Rollback & Incidents¶

TL;DR — Rollback is a manual process. Two options: revert code + redeploy, or ask DevOps to re-tag an older :{commit-hash} image as :latest in ECR. A formal incident management process is not currently documented.

Overview¶

There is no automated rollback process. Every rollback is a manual operator action. There is no one-click rollback, no automated canary analysis, and no documented incident runbook.

Rollback options¶

Option A — Revert code + redeploy¶

Open a revert PR on the affected service repo.
Merge → Jenkins pipeline kicks in automatically (see jenkins-k8s-jobs.md).
Deploy to the target environment.
Wait for rollout to complete.

Pros: clean git history, easy to understand. Cons: takes as long as a full CI + CD cycle (minutes).

Option B — DevOps re-tags an older ECR image¶

Identify the previous known-good commit hash (visible in ECR as :{commit-hash}, see jenkins-k8s-jobs.md).
Ask DevOps to re-tag that older :{commit-hash} as :latest on ECR.
kubectl rollout restart on the deployment to pull the re-tagged image.

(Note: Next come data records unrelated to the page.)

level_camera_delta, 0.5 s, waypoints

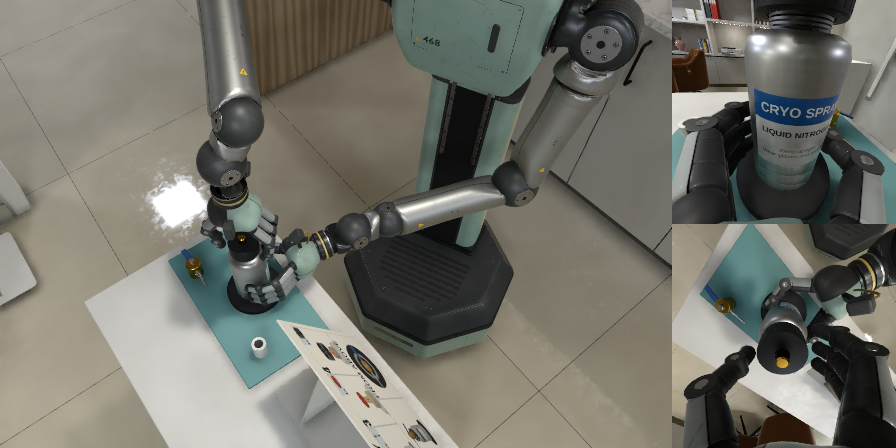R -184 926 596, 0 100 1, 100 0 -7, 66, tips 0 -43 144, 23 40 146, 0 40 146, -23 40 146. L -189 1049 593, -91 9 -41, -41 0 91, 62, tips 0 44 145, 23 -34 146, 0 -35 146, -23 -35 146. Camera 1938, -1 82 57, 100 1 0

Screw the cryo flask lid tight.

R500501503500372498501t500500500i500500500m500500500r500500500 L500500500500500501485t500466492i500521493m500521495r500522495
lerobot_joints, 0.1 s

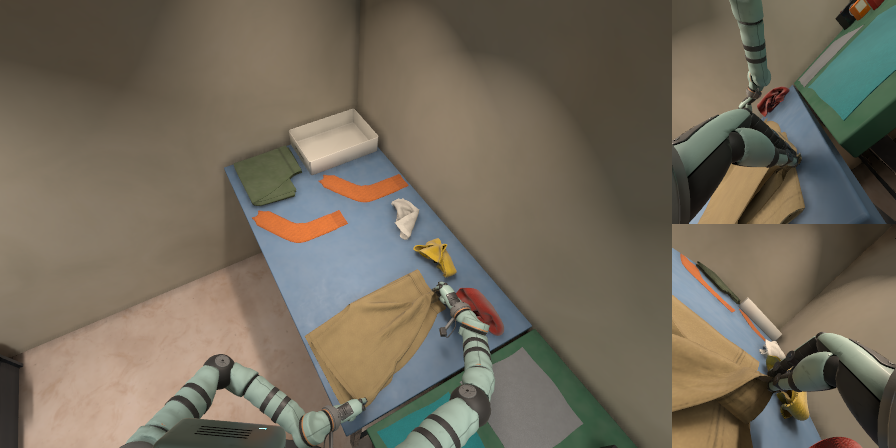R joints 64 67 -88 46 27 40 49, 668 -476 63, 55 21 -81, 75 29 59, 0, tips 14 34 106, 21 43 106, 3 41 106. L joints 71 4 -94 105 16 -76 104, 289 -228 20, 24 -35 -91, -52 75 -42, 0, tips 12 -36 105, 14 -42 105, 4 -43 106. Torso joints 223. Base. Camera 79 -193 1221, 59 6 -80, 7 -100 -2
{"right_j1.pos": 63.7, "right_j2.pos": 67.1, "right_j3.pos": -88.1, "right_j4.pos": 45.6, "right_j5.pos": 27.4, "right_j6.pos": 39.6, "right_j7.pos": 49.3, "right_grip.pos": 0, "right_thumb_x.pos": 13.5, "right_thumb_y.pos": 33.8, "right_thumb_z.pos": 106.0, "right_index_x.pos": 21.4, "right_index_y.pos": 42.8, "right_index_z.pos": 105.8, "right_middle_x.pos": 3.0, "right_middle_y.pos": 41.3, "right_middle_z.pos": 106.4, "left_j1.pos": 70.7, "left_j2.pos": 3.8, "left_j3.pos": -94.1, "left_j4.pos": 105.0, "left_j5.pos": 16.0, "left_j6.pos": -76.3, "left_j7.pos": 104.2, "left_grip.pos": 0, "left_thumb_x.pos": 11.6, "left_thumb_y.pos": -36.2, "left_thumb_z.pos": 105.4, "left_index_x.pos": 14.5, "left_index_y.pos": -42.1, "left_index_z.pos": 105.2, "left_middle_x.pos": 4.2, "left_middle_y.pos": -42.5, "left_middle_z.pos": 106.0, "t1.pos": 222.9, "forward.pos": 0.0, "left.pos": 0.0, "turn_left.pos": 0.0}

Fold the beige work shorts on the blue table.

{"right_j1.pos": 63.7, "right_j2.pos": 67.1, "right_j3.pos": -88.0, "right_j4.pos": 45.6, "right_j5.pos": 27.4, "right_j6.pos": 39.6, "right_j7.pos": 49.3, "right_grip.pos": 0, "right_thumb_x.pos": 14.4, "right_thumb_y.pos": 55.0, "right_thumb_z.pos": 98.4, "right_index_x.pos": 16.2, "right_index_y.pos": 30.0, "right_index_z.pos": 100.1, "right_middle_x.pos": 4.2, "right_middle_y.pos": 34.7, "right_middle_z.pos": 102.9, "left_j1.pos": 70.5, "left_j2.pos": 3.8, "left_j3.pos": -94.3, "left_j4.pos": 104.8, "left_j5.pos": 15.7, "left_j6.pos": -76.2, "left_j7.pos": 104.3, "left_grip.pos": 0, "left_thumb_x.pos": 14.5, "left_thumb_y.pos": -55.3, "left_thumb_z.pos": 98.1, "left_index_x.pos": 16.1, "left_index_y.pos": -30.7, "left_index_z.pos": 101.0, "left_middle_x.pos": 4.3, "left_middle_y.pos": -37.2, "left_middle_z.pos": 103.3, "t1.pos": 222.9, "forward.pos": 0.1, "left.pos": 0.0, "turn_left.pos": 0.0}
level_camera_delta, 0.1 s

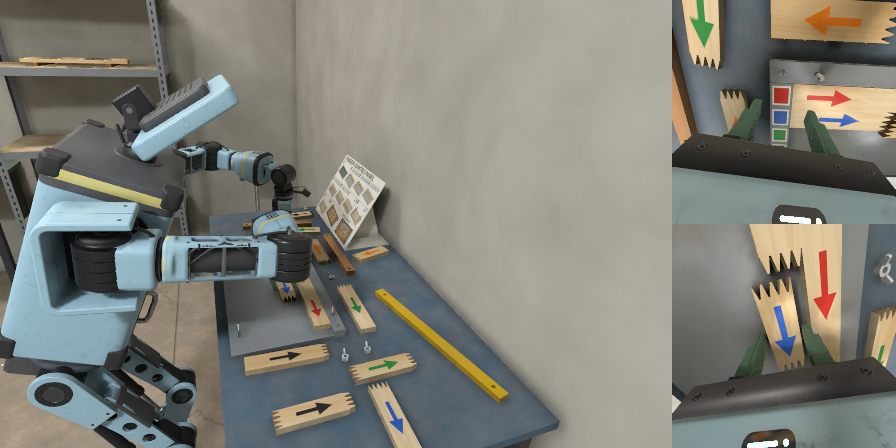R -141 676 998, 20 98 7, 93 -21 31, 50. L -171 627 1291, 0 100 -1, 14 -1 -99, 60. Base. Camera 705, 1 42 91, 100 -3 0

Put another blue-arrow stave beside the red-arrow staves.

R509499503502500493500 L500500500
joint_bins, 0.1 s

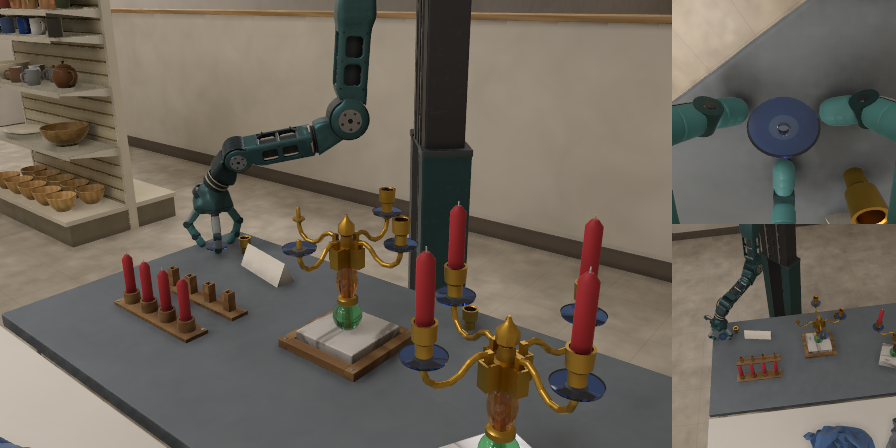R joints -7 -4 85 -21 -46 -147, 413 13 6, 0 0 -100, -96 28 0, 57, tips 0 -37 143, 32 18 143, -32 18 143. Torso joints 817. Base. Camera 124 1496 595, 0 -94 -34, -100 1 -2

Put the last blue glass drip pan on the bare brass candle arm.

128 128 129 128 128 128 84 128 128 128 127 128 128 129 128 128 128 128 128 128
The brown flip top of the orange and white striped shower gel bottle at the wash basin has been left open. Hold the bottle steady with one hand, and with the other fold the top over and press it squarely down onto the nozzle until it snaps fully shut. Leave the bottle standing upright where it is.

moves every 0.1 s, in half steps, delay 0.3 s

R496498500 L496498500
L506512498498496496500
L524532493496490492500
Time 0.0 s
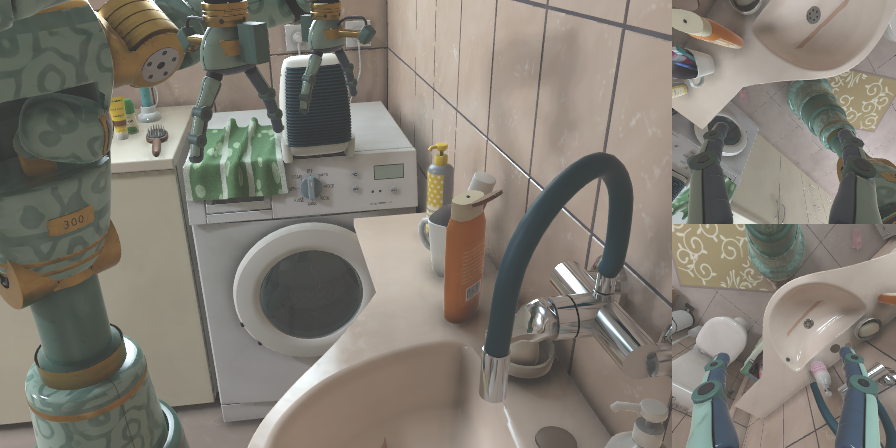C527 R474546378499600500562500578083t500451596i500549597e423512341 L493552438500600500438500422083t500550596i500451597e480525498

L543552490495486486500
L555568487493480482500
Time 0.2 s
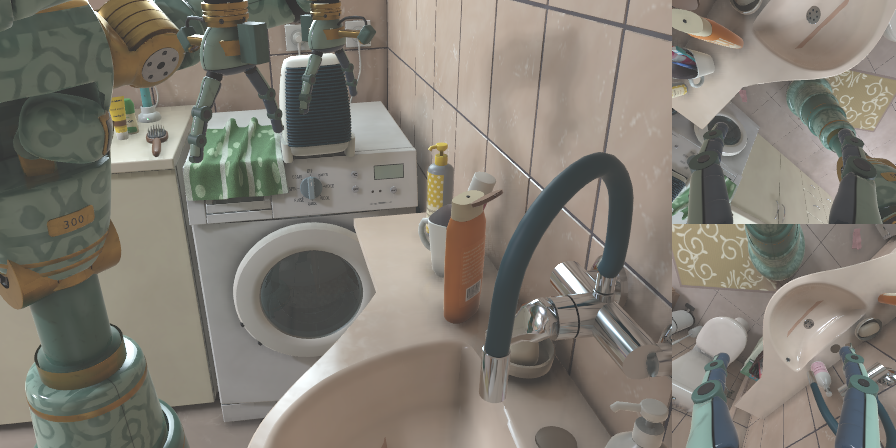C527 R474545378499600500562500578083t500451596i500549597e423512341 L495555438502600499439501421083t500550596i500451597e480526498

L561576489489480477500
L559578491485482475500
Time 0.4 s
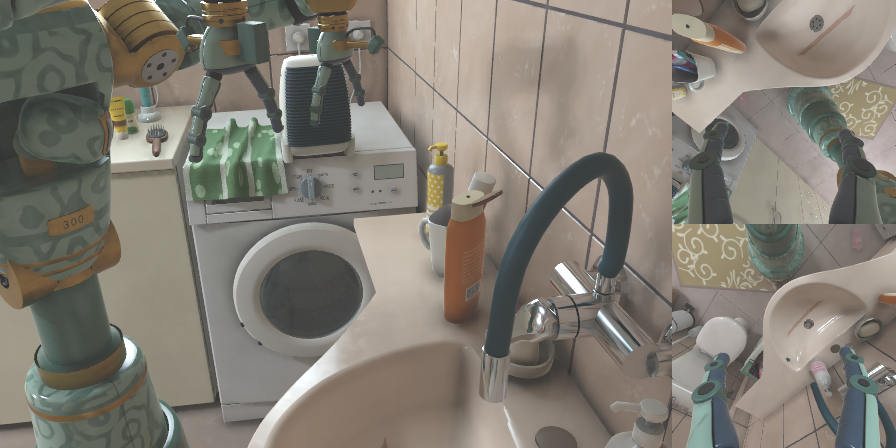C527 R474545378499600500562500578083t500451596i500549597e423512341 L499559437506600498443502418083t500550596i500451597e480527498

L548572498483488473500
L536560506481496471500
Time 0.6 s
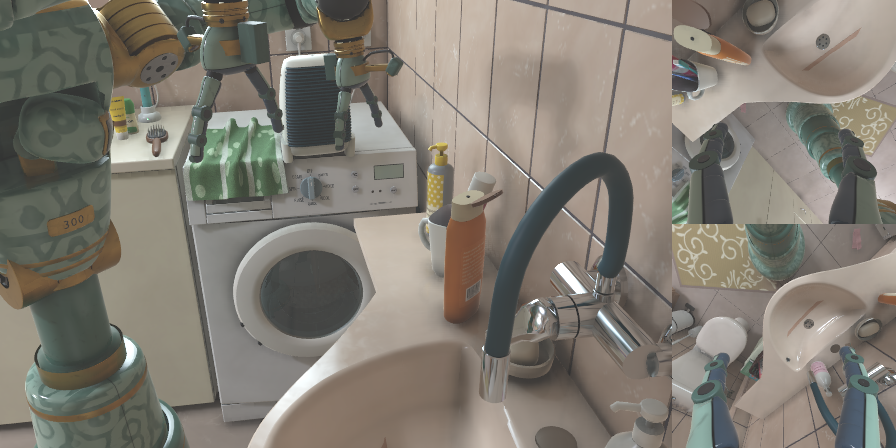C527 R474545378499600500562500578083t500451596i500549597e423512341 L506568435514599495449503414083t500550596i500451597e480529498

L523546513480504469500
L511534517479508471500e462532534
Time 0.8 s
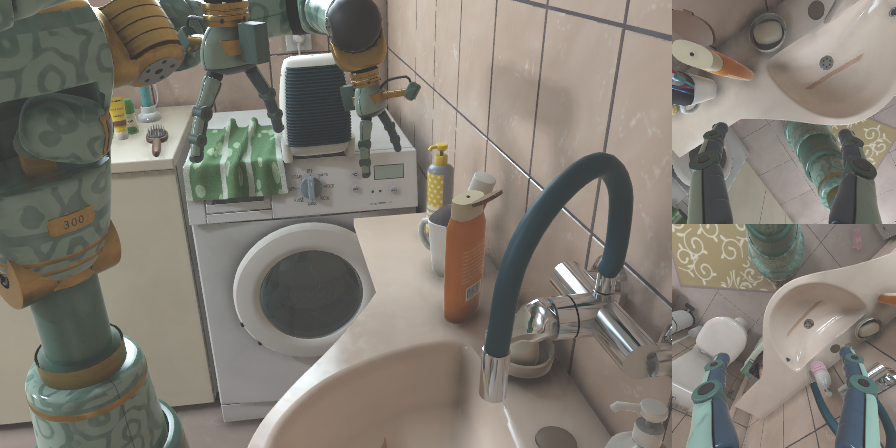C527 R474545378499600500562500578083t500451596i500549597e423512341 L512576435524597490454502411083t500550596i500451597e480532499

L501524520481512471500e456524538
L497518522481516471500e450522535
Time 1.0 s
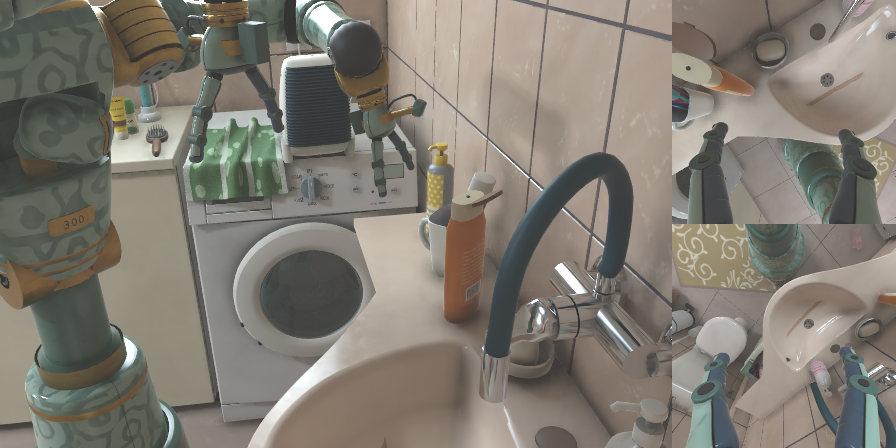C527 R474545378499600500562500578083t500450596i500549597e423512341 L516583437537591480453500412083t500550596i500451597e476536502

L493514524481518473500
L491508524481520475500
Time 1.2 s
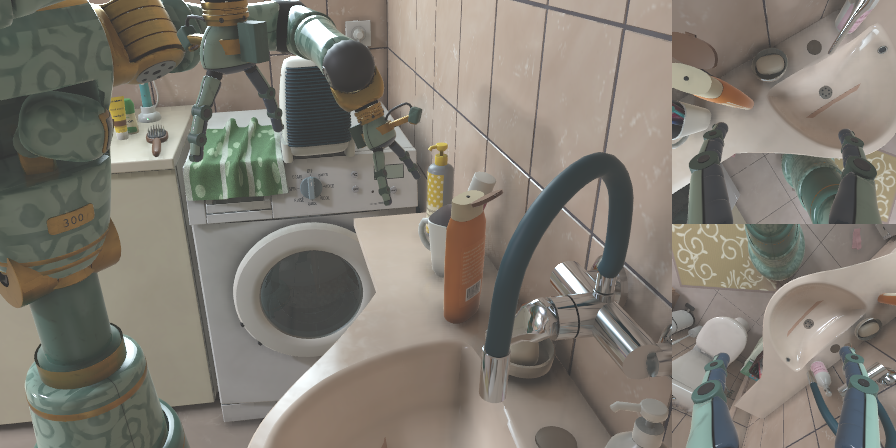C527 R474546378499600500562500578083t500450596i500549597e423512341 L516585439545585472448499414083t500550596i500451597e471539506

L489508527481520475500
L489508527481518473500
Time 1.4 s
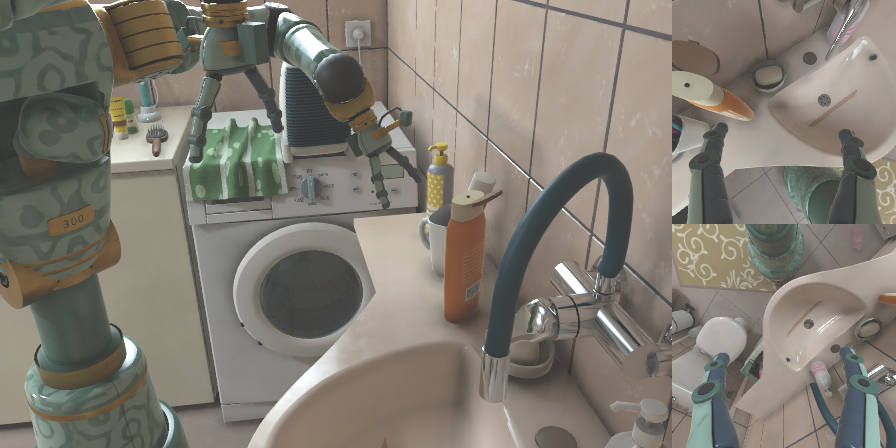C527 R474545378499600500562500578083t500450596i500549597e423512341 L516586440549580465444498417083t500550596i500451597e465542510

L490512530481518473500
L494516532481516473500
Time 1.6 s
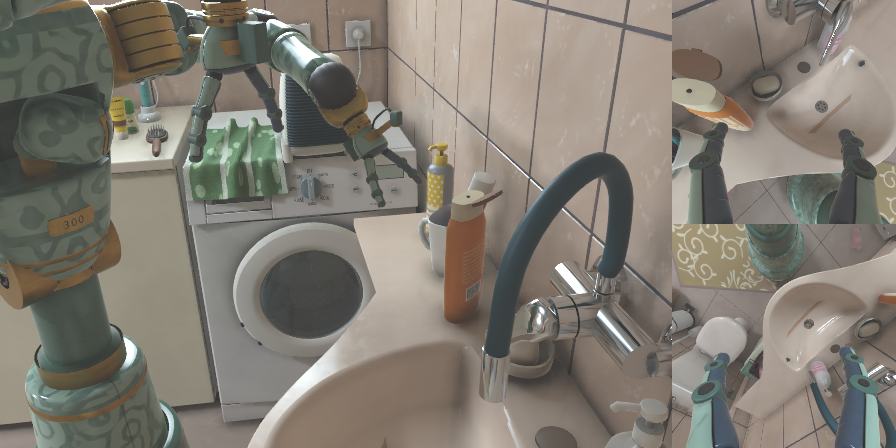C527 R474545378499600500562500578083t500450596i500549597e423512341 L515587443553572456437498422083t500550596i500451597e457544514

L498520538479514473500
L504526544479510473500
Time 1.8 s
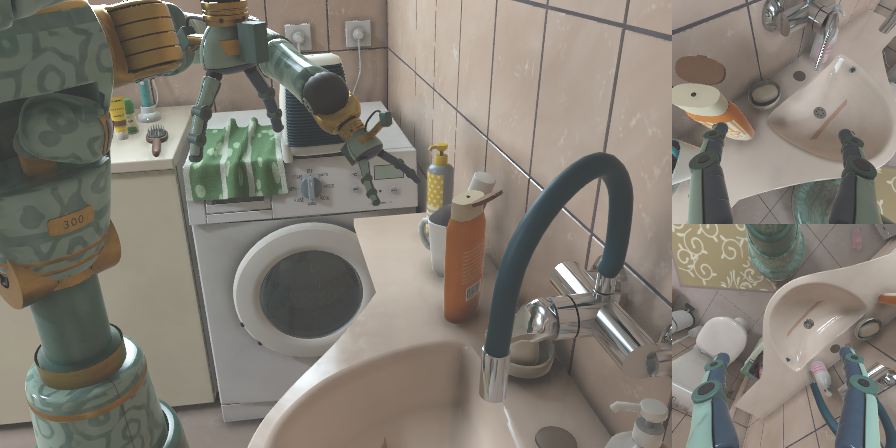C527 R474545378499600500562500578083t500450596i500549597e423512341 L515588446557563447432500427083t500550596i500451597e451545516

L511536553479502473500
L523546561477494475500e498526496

Pros: faster than a code revert. Cons: no git trace of the rollback, temporary fix — still need to revert the code afterwards.

Use Option B for urgent prod incidents

If prod is down right now and CI/CD will take too long, escalate to DevOps for an ECR re-tag. Follow up with a proper revert PR within the hour.

Incident management¶

No formal process is currently documented

A formal incident management process has not been documented. Alerts are configured in Logz.io (see observability.md); no runbook, on-call rotation, or post-mortem template is published in the config repo.

Current practice:

Detection: Logz.io alerts → Slack (see observability.md).
Response: handled by whichever team member is available.
Communication: Slack threads.
Post-mortem: not formalized.

Tags¶

rollback #incidents #on-call #ecr #oncall¶